Nevertheless, because the statement concerned Kellys contempora
neous state of mind (i.e., his state of mind at the time he made
the statement), Kellys statement qualified for admission under
Evidence Rule 803(3).
The State contends, however, that there is one further
requirement for admissibility under Evidence Rule 803(3): that
the out-of-court statement be spontaneous.

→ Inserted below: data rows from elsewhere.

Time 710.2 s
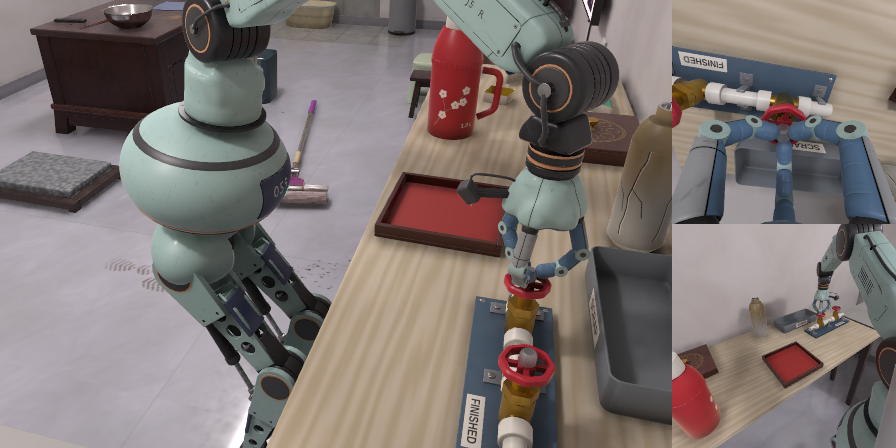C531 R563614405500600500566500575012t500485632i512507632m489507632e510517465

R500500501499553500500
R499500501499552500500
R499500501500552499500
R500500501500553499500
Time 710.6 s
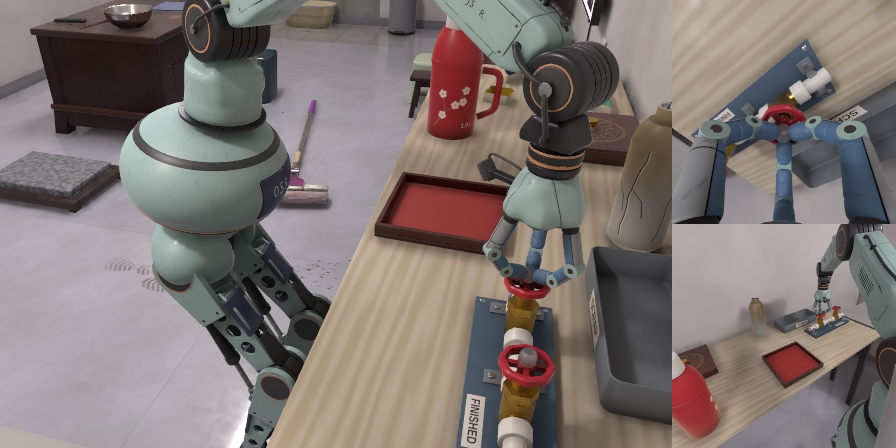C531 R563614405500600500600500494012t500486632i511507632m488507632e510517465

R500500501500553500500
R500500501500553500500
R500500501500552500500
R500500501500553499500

The State relies on language from our decision in
Brannen v. State, 798 P.2d 337 (Alaska App. 1990). In Brannen,
the defendant wished to introduce certain out-of-court statements
that he made after the police began investigating him for
sexually abusing a minor. These statements were apparently
exculpatory (i.e., denials of sexual impropriety), and Brannen
claimed that they were admissible because they demonstrated his
state of mind.1 This Court rejected Brannens state of mind
argument with the following language:
Evidence Rule 803(3) exempts hearsay
statements that express [a then-]existing
state of mind, emotion, sensation, or
physical condition to prove the declarants
[contemporaneous] condition. Brannen relies
on this exception. Yet Brannens self-serving
denials ... were not statements expressing a
present condition, nor were they made
spontaneously. Brannen had time to reflect
[on what he would say] and a motive to
fabricate before he made the statements.
Brannen, 798 P.2d at 340-41.
The above-quoted passage seemingly
supports the States argument that hearsay
statements do not qualify for admission under
Evidence Rule 803(3) unless the proponent of
the hearsay demonstrates that the declarant
spoke spontaneously, with no time to reflect.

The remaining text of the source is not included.